In the American criminal justice system, accusations of criminal threats must be proved with evidence presented in a trial. The accused must face their accuser and stand before a jury of their peers.
At the Robert Dole VA, one man’s word is enough to end a veteran’s career. It gets worse.
McClure went to work on April 17, 2015 to find Pope and two VA police officers waiting for him. Pope fired him just after 7am and the police escorted him to his car. Strangely, April 17 was also the first time another VA employee registered a complaint against the veteran.
Laura Barton filed a “Report of Contact” about McClure the same day the VA fired him. In the report, acquired by Popular Military, she describes McClure’s conduct during a meeting a month before. “Mr. McClure behaves inappropriately in meetings,” Barton writes. “His behavior and mannerisms towards outside visitors, as well as our own staff, appears very aggressive and intimidating.”
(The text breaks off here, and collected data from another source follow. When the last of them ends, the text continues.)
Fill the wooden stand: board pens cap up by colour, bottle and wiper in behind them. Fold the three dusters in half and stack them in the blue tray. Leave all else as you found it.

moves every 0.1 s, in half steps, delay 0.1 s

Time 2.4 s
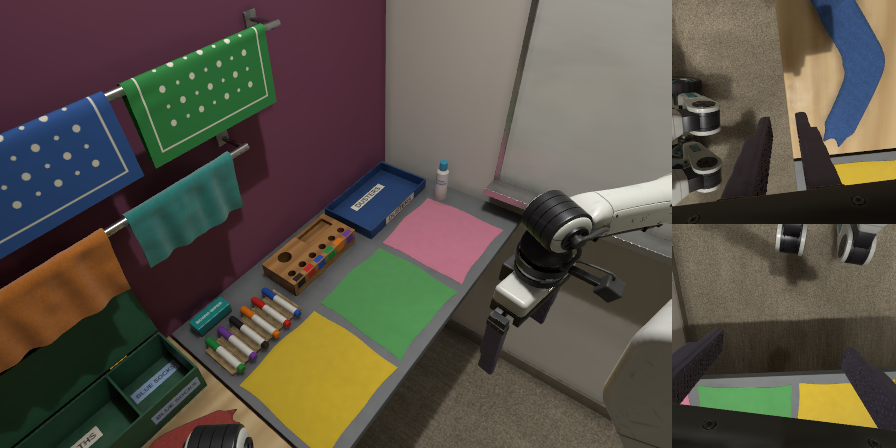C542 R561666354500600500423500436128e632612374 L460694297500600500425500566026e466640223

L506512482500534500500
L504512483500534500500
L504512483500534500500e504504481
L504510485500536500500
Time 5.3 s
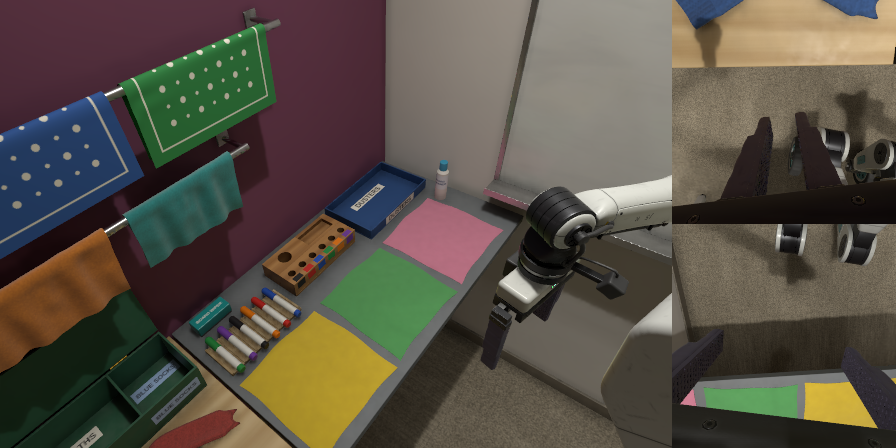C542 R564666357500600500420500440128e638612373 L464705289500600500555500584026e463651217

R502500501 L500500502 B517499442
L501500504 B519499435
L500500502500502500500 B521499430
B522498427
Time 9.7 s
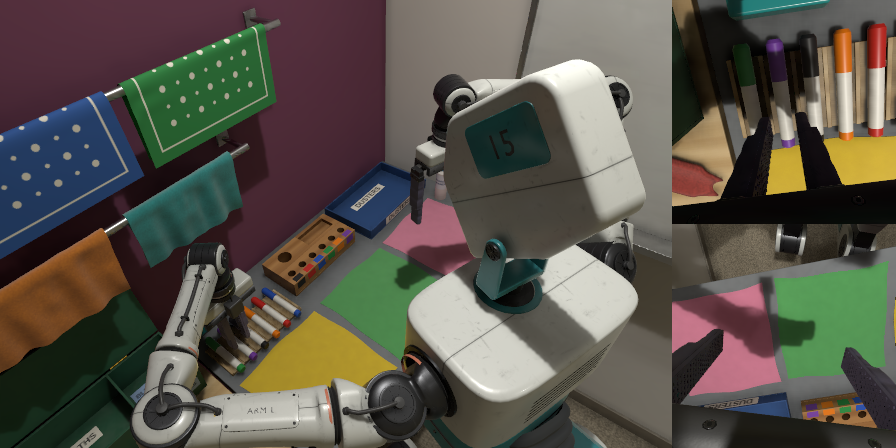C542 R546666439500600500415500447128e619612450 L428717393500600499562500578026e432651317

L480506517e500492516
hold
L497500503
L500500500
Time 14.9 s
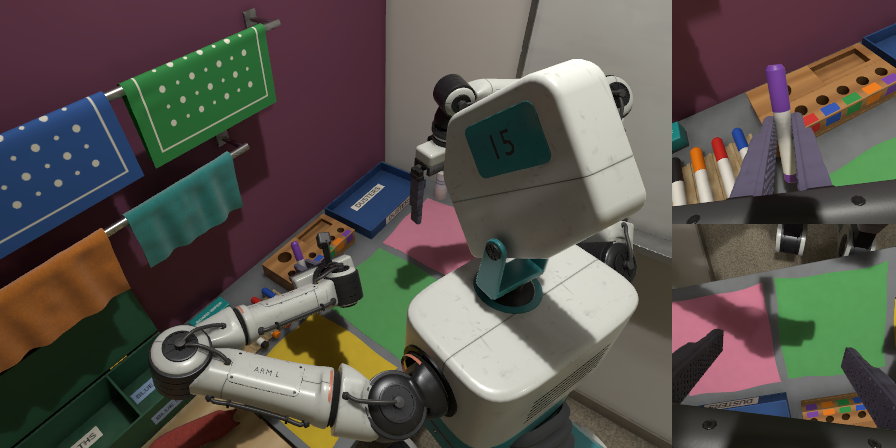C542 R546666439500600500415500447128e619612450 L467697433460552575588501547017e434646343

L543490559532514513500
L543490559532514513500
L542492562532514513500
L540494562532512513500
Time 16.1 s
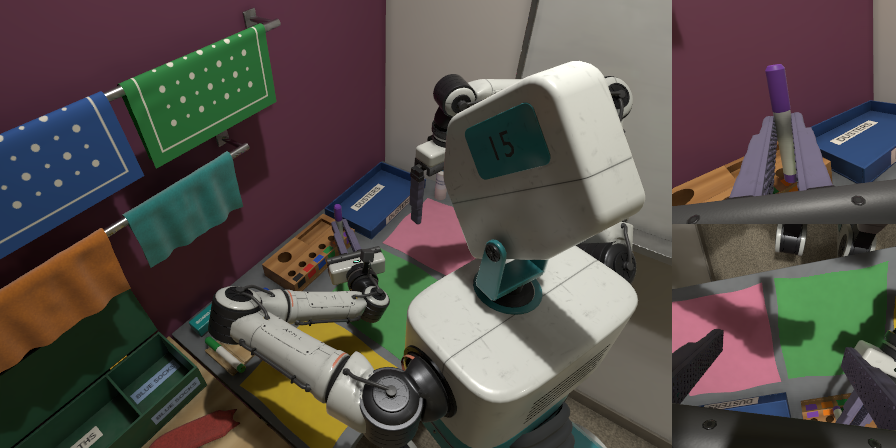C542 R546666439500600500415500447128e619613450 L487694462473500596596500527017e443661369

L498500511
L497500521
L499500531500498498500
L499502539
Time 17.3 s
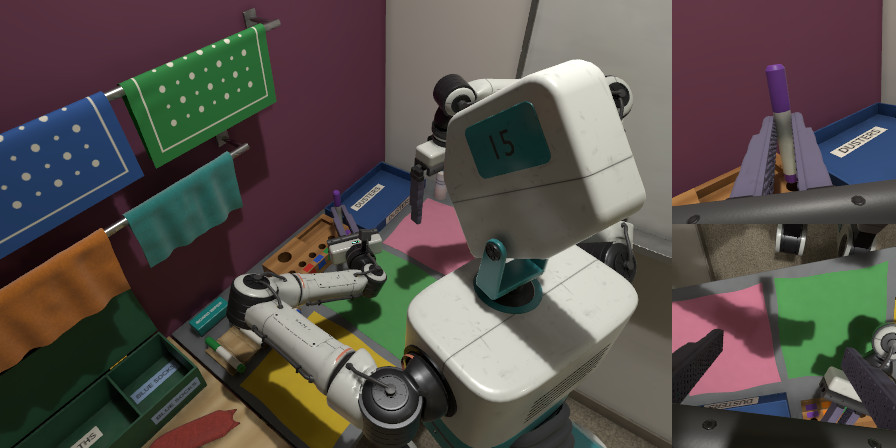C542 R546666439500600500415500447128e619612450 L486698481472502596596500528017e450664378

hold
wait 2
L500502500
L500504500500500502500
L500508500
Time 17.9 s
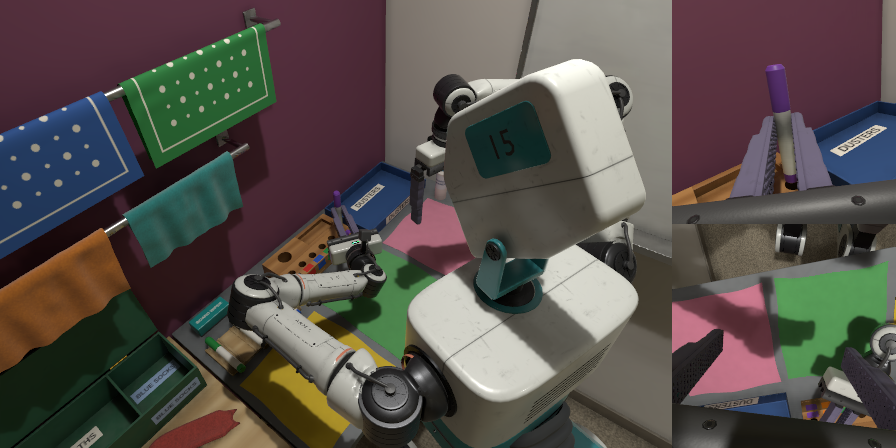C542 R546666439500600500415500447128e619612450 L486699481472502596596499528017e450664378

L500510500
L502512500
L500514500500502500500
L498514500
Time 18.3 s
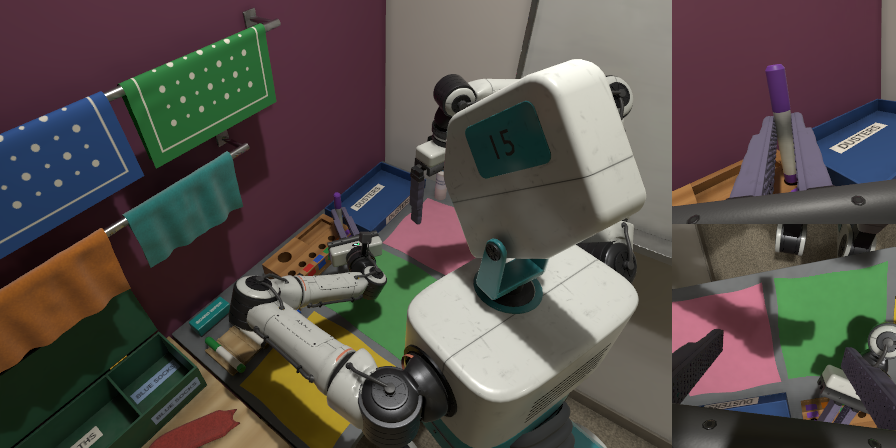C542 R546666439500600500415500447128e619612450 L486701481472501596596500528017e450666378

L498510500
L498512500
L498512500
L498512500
Barton never accuses McClure threatening to hurt anyone. She never says he threatened to blow up her car. She just writes that he made her uncomfortable. McClure’s injury makes it hard for him to sit for long periods of time. McClure stood during meetings, leaned against walls and white-knuckled his pens in an effort to deal with the pain.
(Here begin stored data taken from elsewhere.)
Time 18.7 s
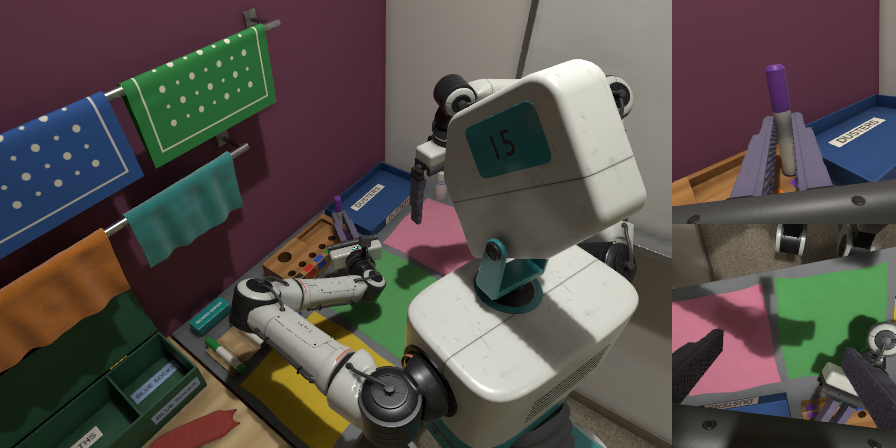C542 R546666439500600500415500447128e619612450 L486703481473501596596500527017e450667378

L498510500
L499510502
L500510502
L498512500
Since returning home, he’s needed frequent care at the Robert Dole VA. His old bosses made it a lot harder to get that care.
According to a flag on McClure’s patient records obtained by Popular Military, the wounded vet must notify the VA police whenever he arrives at the hospital. He’s to have a police escort at all times.
“Per Disruptive Behavior Committee,” the file reads. “Veteran is to check in with VA Police and have VA Police escort whenever on station. Please contact VA Police if on station without escort. Patient has made Terroristic Threats.”
VA officials placed this flag on McClure’s patient file a little after noon on April 17, just hours after it terminated him.
According to the VA’s own policy, placing a flag of this nature on an account requires a special meeting of a Disruptive Behavior Committee. According to the VA’s own paperwork, the committee can place such a serious flag on a patient’s record only after “completion of an evidFence-based, multidisciplinary, and multi-dimensional threat assessment, which considers static and dynamic violence risk factors present in the patient, violence risk mitigators, and violence risk factors associated with the setting where the incident occurred.”
“The facility must develop a systematic approach for collecting reports involving incidents of disruptive, threatening, or violent behavior,” the VA training document explains.
According to Pope’s testimony, Vazquez had no formal reports of McClure’s behavior on April 16. Someone flagged his patient records just hours after his termination, the same day an employee registered the first formal complaint against him. It doesn’t sound as if McClure’s case was subject to an evidence, report based assessment.
More damning is the hospital’s response to a FOIA request sent asking for “Any and all evidence that was shared to the VA Police, in regards to Nathaniel R.McClure … all emails and documents that were shared with the ‘Disruptive Behavior Committee’ in the regards of Nathaniel R. McClure … any information or security concerns that were shared between the VA Police and Federal Protective Services in the regards of Nathaniel R. McClure.”
VA director Vazquez signed the response to the FOIA request himself. “After conducting a reasonable search,” it reads “We have concluded that the Robert J. Dole VA Medical Center does not have records responsive to your request.”
Meaning no such records exist. There’s no emails or documents shared with the Disruptive Behavior Committee, no lengthy investigation into the McClure’s supposed threats and no just cause for his termination.
Based on the available evidence, it seems as if the Robert Dole VA fired McClure then created a paper trail after the fact to back up the decision.